Still Doubting Encarnacion?

I heard it over and over on talk radio and sports programs about the woes of getting Edwin Encarnacion. I watched him whine in Toronto during the playoffs. I even nicknamed him Edwhine, but the bottom line is that I still respected him as a hitter. His name is known to any true baseball fan, revered by rookies, and feared by pitchers.

Cleveland fans tend to have a problem with drastic changes. The moment it was released that Edwin would be on the Indians, the radio was filled with haters. He’s old. He’s washed up. Look what he did in the playoffs.

Well, let’s look at those complaints.

He’s Old: That completely depends on the player. For Edwin, he’s not old yet. At 34, he’s prime for power, which is exactly why Cleveland has him. He’s still a clutch hitter.

He’s washed up: What planet are you referring to? Oh, because he started terrible. Edwin’s history will tell you that he’s notorious for terrible starts. By all means, Ed, get it out of the way early. Most players only wish they could do it that way. I wouldn’t consider his 2016 stats anywhere close to Washed Up. He was 1st in AL with 127 RBIs and 3rd with 42 homers.

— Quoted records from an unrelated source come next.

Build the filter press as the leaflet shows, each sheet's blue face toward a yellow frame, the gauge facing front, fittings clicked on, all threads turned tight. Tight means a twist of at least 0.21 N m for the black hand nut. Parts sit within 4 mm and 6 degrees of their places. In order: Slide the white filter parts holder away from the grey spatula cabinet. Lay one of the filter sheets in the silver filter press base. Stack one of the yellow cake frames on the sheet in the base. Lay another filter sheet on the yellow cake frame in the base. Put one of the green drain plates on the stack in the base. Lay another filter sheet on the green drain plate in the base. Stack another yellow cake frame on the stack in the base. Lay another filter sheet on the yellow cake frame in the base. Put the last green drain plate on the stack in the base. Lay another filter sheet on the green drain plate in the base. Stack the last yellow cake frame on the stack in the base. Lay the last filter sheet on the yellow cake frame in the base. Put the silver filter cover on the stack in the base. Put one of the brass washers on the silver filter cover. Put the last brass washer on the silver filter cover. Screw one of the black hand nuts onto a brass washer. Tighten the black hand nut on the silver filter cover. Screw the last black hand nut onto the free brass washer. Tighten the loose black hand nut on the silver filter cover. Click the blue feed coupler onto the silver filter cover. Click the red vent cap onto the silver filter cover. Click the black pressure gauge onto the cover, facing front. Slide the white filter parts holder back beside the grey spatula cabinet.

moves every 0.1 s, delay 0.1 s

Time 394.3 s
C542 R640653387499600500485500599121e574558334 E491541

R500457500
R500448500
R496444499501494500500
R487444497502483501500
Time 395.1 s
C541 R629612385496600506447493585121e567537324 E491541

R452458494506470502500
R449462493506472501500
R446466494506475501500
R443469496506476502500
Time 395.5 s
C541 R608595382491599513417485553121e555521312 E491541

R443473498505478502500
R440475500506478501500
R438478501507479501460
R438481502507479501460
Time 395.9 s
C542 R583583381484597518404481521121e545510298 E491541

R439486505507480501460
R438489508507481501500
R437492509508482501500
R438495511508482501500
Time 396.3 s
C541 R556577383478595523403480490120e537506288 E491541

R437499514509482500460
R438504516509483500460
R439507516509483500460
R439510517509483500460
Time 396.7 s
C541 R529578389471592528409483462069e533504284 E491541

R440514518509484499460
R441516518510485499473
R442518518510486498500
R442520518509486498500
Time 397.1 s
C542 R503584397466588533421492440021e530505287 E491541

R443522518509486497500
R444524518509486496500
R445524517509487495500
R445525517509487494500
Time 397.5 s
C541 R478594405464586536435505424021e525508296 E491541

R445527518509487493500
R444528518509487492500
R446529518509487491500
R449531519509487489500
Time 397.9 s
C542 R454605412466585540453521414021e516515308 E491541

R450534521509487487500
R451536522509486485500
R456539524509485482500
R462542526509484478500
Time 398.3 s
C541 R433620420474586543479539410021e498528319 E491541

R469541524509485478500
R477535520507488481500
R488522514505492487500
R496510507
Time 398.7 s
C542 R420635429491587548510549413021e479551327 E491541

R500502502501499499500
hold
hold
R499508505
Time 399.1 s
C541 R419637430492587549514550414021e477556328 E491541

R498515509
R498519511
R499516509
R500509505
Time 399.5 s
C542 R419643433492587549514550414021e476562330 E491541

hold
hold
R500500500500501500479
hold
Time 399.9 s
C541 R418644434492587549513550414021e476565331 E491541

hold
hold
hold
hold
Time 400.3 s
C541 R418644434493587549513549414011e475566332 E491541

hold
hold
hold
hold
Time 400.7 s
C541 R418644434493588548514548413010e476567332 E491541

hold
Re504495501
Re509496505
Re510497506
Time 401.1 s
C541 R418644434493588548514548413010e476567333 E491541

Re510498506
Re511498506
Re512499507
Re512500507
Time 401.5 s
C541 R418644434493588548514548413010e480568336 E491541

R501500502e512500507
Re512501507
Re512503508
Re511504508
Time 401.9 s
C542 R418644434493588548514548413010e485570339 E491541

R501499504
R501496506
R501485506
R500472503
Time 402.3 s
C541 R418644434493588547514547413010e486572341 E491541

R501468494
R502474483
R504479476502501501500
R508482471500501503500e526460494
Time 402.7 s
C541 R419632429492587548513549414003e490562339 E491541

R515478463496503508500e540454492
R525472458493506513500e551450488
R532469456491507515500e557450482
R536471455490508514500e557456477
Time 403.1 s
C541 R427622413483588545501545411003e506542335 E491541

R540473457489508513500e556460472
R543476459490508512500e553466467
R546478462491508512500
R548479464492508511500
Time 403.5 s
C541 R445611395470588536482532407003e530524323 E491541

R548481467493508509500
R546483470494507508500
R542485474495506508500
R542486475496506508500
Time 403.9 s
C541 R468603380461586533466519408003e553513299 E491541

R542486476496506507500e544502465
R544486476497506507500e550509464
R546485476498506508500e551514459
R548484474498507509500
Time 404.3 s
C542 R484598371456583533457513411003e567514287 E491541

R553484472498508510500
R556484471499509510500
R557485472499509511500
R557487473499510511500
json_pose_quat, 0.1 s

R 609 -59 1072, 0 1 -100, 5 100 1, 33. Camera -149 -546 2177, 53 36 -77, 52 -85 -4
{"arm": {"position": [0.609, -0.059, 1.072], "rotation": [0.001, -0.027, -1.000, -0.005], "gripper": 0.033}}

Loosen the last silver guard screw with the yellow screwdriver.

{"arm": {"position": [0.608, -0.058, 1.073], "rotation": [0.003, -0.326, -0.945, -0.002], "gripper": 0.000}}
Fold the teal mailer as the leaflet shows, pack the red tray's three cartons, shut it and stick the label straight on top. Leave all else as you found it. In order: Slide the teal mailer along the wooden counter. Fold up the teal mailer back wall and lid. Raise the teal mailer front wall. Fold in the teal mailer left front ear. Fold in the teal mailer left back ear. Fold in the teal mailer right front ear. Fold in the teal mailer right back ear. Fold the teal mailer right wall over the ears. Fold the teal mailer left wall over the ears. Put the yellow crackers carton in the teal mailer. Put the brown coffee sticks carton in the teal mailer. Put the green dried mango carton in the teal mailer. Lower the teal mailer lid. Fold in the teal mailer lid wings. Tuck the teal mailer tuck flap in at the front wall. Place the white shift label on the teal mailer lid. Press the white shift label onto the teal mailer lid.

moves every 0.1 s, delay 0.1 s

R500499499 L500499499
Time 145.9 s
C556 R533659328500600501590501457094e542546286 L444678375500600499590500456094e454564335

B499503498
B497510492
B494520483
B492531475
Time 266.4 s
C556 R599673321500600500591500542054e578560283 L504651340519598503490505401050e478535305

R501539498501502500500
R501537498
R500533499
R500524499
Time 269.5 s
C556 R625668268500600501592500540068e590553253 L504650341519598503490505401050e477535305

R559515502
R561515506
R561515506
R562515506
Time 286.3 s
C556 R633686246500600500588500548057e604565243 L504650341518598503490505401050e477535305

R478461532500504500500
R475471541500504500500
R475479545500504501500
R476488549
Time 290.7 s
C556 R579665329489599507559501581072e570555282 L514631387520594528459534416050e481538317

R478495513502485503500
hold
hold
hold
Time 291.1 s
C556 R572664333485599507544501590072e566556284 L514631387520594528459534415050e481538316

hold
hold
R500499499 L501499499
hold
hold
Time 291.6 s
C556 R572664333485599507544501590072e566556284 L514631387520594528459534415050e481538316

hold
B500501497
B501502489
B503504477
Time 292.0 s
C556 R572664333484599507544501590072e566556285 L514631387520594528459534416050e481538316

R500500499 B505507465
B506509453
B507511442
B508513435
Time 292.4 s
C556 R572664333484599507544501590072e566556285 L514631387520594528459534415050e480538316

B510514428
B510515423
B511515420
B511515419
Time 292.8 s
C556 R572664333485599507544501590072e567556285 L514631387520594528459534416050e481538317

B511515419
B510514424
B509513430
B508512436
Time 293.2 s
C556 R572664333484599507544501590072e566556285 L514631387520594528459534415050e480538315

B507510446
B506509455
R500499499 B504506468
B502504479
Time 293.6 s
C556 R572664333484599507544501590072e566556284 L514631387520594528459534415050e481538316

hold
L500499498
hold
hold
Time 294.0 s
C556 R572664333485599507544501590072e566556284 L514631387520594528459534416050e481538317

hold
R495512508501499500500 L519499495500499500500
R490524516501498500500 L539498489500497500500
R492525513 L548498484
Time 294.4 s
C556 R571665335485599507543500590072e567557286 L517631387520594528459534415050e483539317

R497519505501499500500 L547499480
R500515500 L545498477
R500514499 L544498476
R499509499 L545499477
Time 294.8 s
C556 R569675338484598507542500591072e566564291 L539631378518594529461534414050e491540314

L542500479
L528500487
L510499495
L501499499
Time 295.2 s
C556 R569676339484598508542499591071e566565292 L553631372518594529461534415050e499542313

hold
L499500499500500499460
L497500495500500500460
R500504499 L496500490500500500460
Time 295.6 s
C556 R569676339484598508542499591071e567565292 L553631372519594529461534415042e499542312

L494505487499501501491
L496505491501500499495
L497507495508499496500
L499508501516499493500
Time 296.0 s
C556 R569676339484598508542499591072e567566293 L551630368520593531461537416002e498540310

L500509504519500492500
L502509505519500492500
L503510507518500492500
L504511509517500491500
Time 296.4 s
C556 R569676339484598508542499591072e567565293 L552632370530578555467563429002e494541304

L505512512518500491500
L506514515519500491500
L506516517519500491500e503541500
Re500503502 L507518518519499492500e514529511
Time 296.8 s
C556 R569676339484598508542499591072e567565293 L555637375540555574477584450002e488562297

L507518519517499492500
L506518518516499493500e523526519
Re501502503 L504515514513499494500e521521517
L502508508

Look what he did in the playoffs: This one cracks me up. He was actually amazing in the playoffs, until he faced Cleveland! In the 2016 Division Series, he batted .417 with a .500 OBP and .917 Slugging. Cleveland, however, did not allow such greatness to emit. Out of the 19 at bats against Cleveland, he only produced 4 hits and 2 RBIs.  Let’s change this to “Look what he did against Toronto,” because he was on fire. Let’s change this to “Look what he did against Los Angeles,” hitting a walk-off grand slam.

EncarnacionGrandSlam
Edwin Encarnacion hits a walk-off grand slam against the Los Angeles Angels – MLB.com

I think that most of the fan frustrations have come from knowing that Cleveland has one of the best farming systems in the league, and have been known to use it against fans’ wishes, trading prospect after prospect. Cleveland was doing itself a big solid in the long run and we are looking at the results. Remember, we got to watch an unhealthy team make it all the way to Game 7 of the World Series while a number of our big names were on the disabled list. That, my friends, is good depth, and is also what most teams lack.  Edwin is a superb addition to Cleveland’s depth. He has a while to go before we need to worry about him. Let’s savor the season.